According to a study done in 2003, the average bite of produce logged 1,500
miles from field to fork in the Midwest, says Rich Pirog, marketing and foodsystems program leader for the Leopold Center at Iowa State University.
"It's interesting how much it costs to move all that stuff from location A on the
globe to location B, when all we have to do is put it in our backyards," says
Brown.
Kitchen Gardeners International, a Maine nonprofit organization, aims to shorten
the distance between people and healthy, delicious foods, says founder and
Executive Director Roger Doiron. In what he calls the "delicious revolution,"
Doiron notes increased interest in locally grown produce.
"People are realizing that good food doesn't have to come from California or Italy
or France.

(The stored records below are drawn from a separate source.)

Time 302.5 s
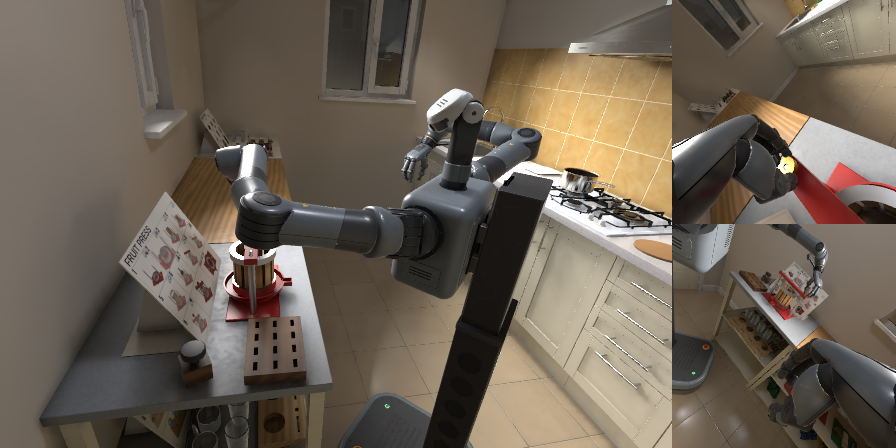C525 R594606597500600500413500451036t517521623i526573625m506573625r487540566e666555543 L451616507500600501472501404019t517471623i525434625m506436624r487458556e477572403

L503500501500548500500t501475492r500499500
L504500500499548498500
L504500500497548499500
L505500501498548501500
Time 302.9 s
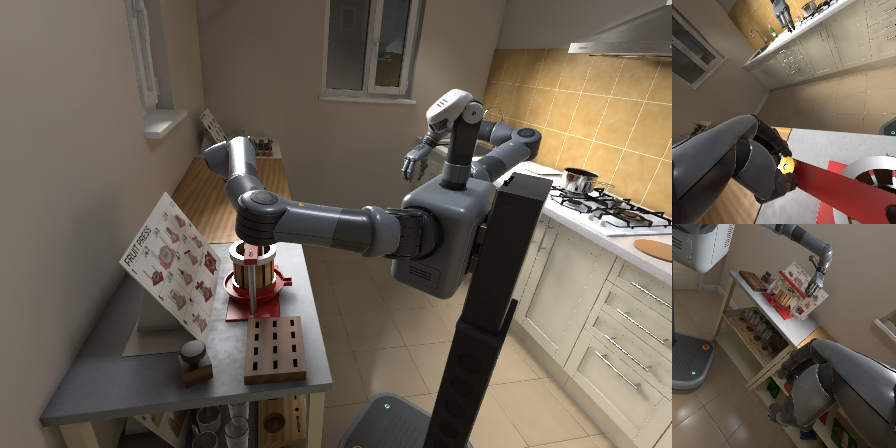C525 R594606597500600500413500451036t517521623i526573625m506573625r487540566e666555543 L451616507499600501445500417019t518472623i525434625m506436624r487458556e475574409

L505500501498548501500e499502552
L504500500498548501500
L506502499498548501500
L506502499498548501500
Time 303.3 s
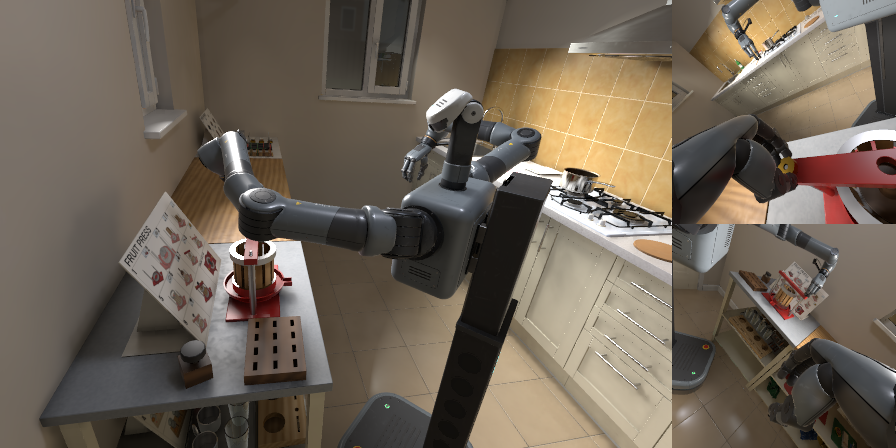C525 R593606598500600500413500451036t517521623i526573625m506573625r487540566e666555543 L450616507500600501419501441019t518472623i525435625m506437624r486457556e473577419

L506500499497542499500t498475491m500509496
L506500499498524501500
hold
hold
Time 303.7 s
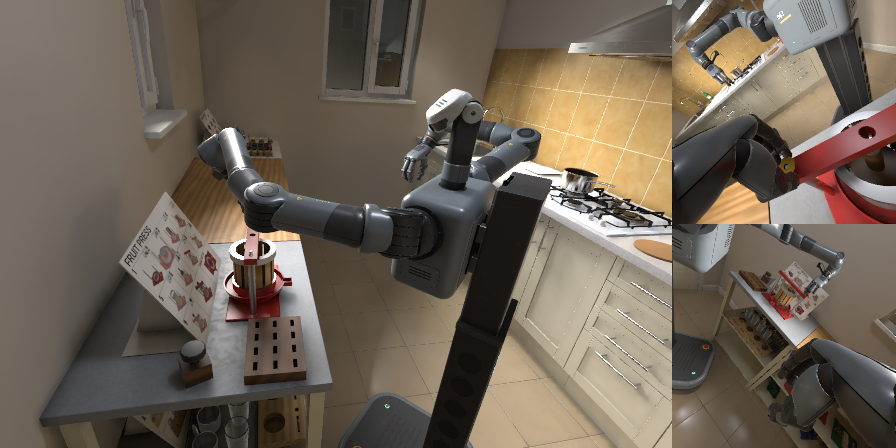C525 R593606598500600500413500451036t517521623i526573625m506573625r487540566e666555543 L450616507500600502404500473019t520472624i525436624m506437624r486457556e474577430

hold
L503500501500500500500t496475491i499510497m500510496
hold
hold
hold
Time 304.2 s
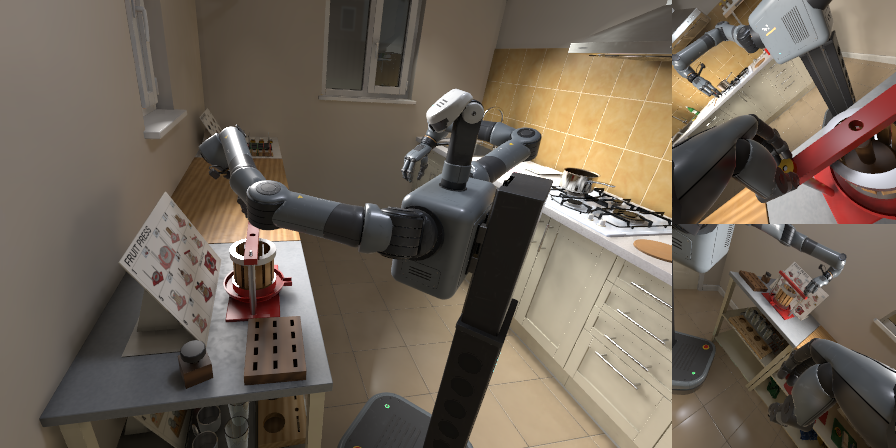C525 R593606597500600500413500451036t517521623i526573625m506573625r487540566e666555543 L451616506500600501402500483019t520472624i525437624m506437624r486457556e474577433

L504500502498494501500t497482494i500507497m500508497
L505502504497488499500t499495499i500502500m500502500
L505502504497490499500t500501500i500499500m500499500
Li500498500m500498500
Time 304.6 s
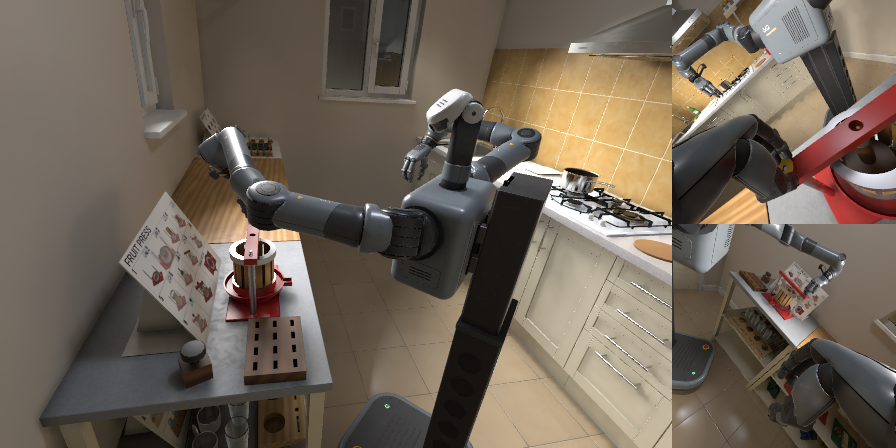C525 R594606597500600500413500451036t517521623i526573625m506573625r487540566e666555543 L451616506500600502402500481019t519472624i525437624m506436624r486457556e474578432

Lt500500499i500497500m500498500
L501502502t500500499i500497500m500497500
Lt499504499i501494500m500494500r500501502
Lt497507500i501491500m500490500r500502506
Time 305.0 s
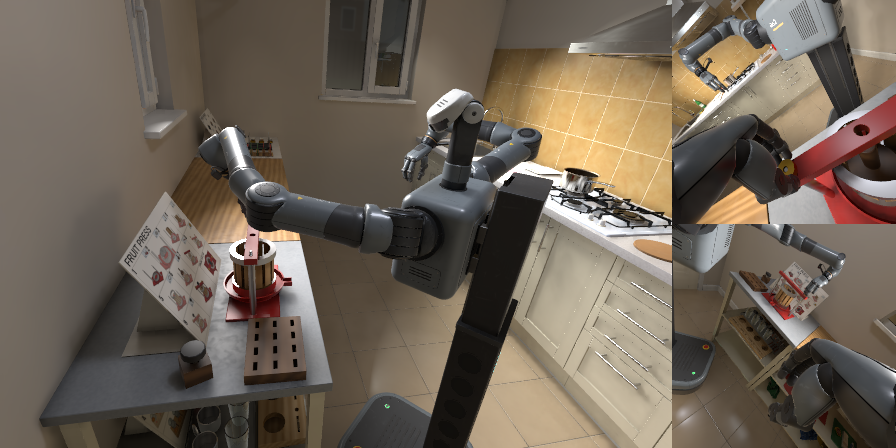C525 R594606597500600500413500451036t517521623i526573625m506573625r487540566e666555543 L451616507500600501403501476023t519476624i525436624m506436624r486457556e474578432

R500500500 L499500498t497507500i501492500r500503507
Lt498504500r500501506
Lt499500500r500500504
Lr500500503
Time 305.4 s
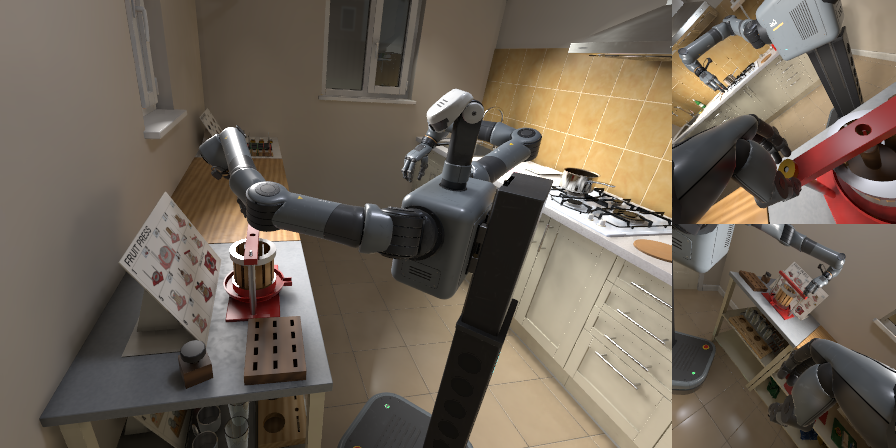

It can come, literally, from our own backyards."
He encourages home gardeners to start small.
Brown created two 25-by-15-foot beds, bordering them with limestone blocks to
hold soil on a south-facing slope. To make the most of the spaces, he
incorporates square-foot gardening techniques. This year, he's experimenting
with the "three sisters" planting method practiced by American Indians.
He plants pole beans around hills of corn and squash between the hills. The
beans supply nitrogen for the corn, a plant that requires more of the nutrient.
An organic grower, Brown plants cover crops such as clover to nourish the soil
between crops, and he supplements with compost and other organic material.
"Because I don't use chemicals in my garden, I need to create a balance," he
says.
On the perimeter of the garden, he grows his "good bug blend" to attract
beneficial insects that will manage pests. Some of the harvest, such as the
parsley, is intended for caterpillars that will become black swallowtail butterflies.
Brown tends to his garden daily and devotes a few hours of weekend days to his
crops. For him, it's a pleasant task.
"It's not like a chore. I do it because I enjoy it."
And he enjoys the fresh, flavorful bounty.